I grew up in a family that often left their offspring to their own devices. This means the adults don’t lose a night’s sleep over how their kids live their lives. I could leave the house for days and no one would bother to find out where I went, or if I was okay. I could go out and come home with one of my limbs missing and everyone would act like it’s just a normal day. It took me a long time to come to this painful realization that, nobody cares. So I started looking out for myself the best way I could.
I tried my best but I had to drop out of school when I was in my third year of high school, because of an injury I suffered on my leg. I couldn’t walk for some time but now I’m better, although I feel pain when I walk sometimes. I told myself, “I will go back to school one day when I can afford to. But for now, I have to hustle and take care of myself.” Through my hustling, I met a guy who took a shine to me. Along the line, he expressed his feelings for me and asked me to be his girlfriend. I said yes and we started dating happily.
At one point, I realized I wanted to start a business so I started saving toward it. When I raised half of the amount I needed, my man topped me up with the other half. And I was happy to have someone in my life who cared enough about what I wanted, to invest in it.
Shortly after I started making sales, I caught this man cheating on me. I was crushed. What even hurt me most was that he tried to explain his way out of it instead of apologizing. He acted as if I should understand why he did it and we should move forward.
I wasn’t ready to take him back just yet so I asked him to give me some space to figure things out. And he got angry, “You want to leave me because I cheated on you? Have you forgotten that I gave you half of the money you are running your business with?” And before could say, “Jack Robinson,” he started asking for his money back.
I told him, “I will pay you back as soon as I can afford to hold the business together without the money you invested in it.” He said no and I didn’t have any other option than to pay him back. The relationship ended silently there and then, and so did my business.

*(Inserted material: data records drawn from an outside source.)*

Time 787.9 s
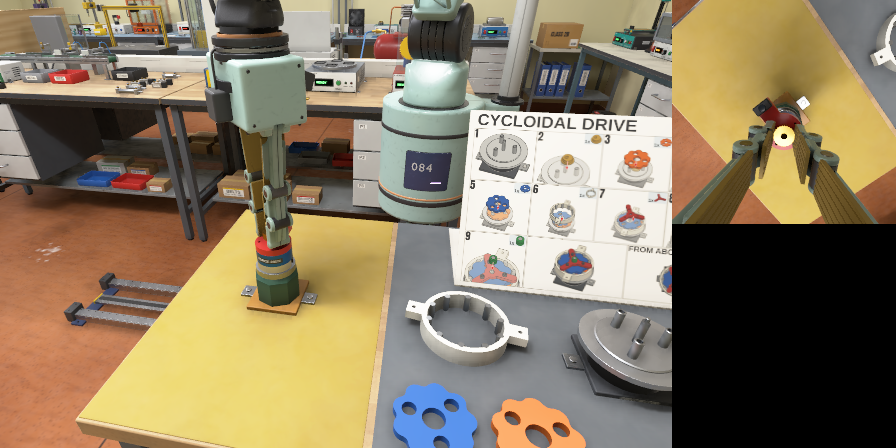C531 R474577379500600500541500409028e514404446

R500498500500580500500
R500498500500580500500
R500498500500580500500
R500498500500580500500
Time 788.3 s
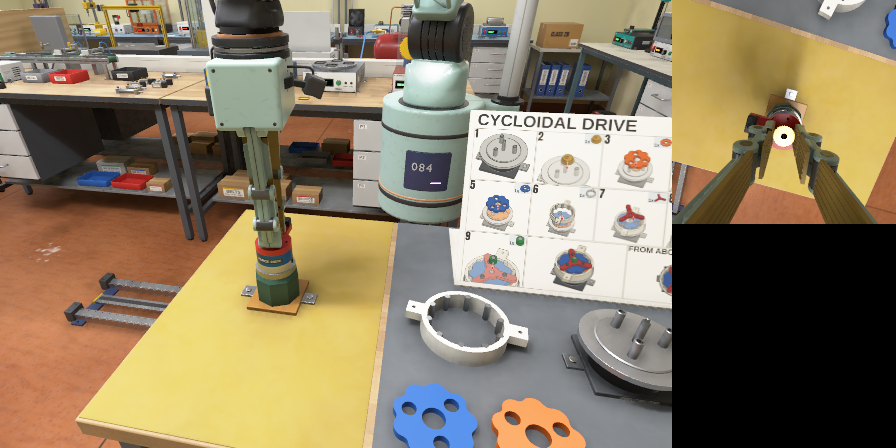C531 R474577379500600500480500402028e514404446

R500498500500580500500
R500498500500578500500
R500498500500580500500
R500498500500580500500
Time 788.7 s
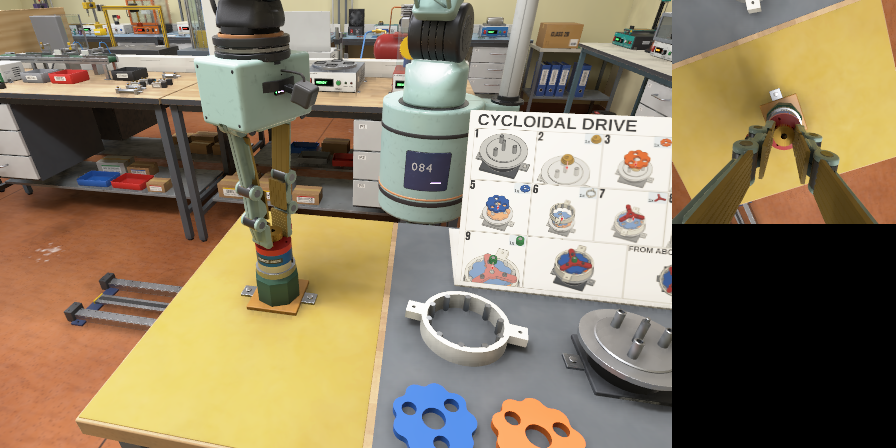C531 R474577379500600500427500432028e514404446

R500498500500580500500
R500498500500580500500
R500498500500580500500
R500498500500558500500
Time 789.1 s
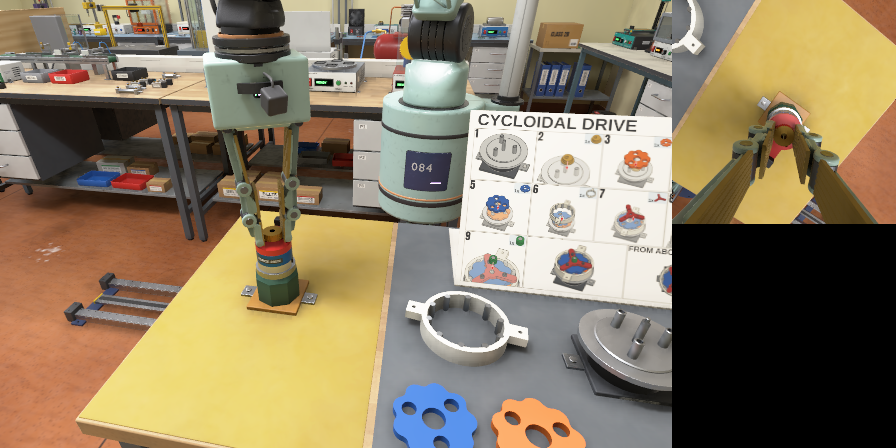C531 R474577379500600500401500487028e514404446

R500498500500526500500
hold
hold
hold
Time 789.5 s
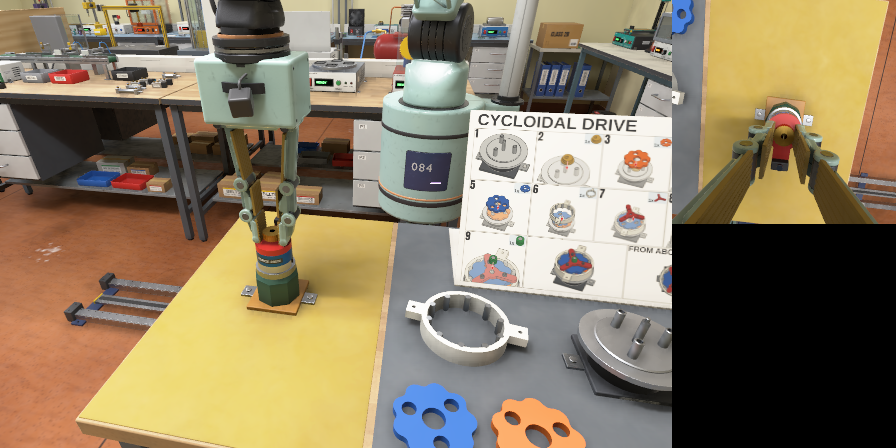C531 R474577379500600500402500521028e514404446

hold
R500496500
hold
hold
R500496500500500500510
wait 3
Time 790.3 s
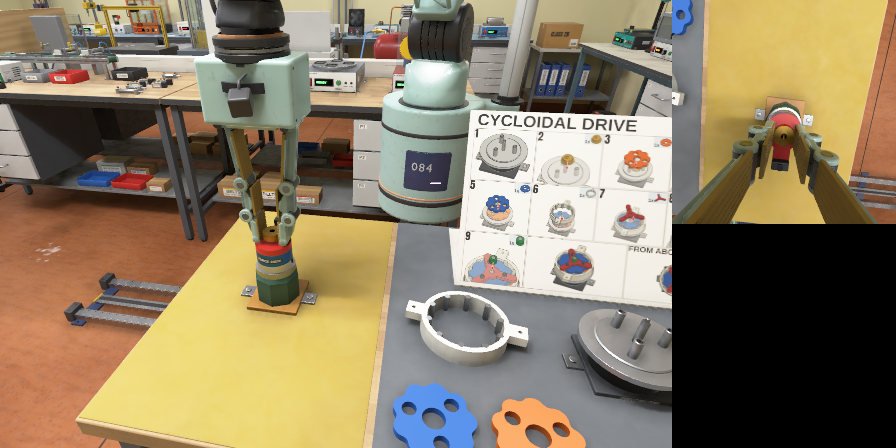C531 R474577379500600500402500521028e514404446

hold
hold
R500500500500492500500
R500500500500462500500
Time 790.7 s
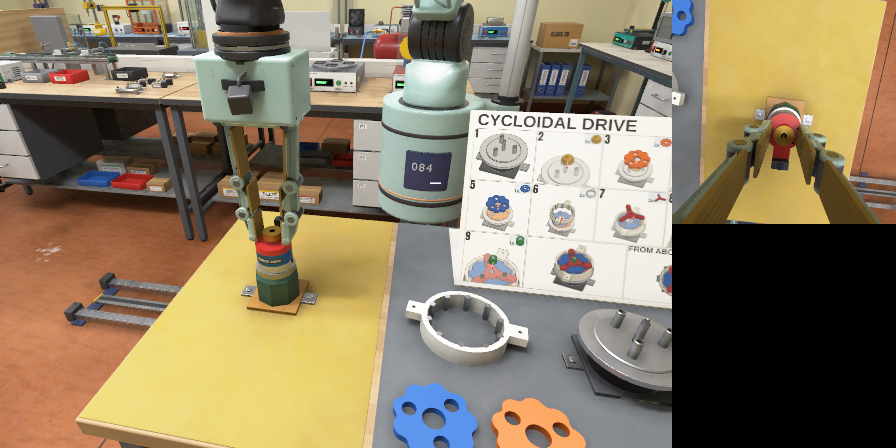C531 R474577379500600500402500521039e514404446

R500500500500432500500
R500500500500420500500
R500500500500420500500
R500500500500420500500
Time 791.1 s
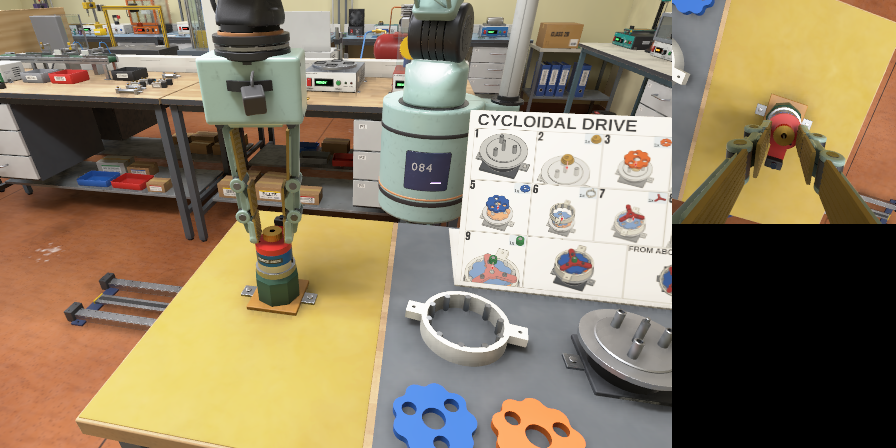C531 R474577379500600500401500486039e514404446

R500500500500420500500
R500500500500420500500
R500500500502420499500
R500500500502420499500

A short while after that incident, I met a thirty-four-year-old man who is a doctor. I was quite sceptical about getting involved with him at first, because of my terrible experience with my ex, and also because of our age difference. I am twenty, which makes him fourteen years older than me. But he managed to convince me to give him a chance, and I did. We’ve been together for over two months now. He is handsome and rich, while I am a broke girl who walks with a limp. It makes me feel like a gold digger sometimes. And I get uncomfortable whenever he takes me out to meet his friends.

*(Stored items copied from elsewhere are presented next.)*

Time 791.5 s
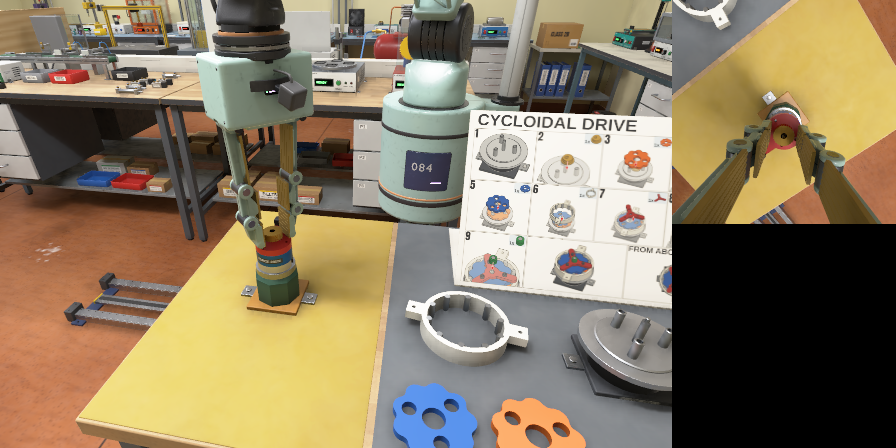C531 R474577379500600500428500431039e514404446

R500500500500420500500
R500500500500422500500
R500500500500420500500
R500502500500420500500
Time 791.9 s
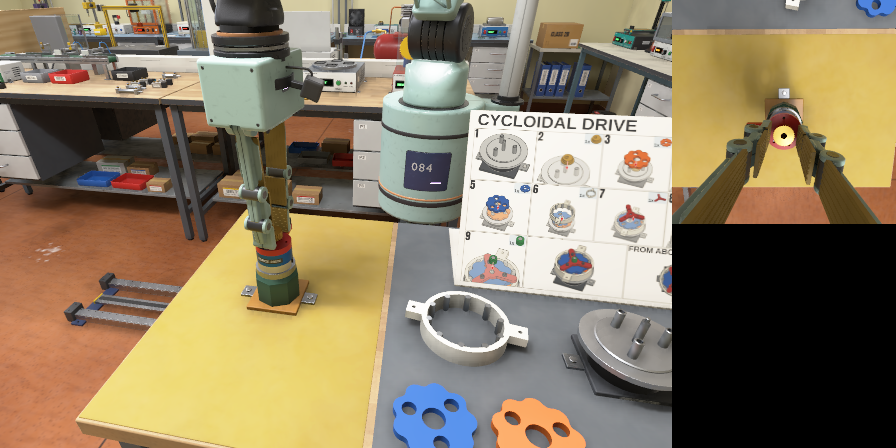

I feel like I don’t belong in their world. Most of the conversations they have, go over my head. And I have tattoos so I always feel like they would have the wrong perception of me. This makes me feel so insecure that I am unable to interact with them. I stay on my phone the entire time we are out until someone asks me a question, which I always answer nervously. Because I am scared they would delve deep into my life and discover that I am not in their class.
I know Mark loves me, but I wonder if love alone will be enough to make him stay with me. He knows nothing about the financial struggles I am going through, and I am not comfortable sharing that aspect of my life with him. I let him believe I am still running my business so he keeps asking why I haven’t been to work lately. And every time I try to tell him the truth, a lie comes out. I feel he will see me differently when he realizes that I have nothing. The other day I asked him to give me a loan of GHC2000, in hopes of using it to revive my business. He promised to send the money to me when he goes to the ATM, but he has been busy with work so he hasn’t sent it. I also haven’t asked him about it, out of fear that I would seem desperate and interested in his money.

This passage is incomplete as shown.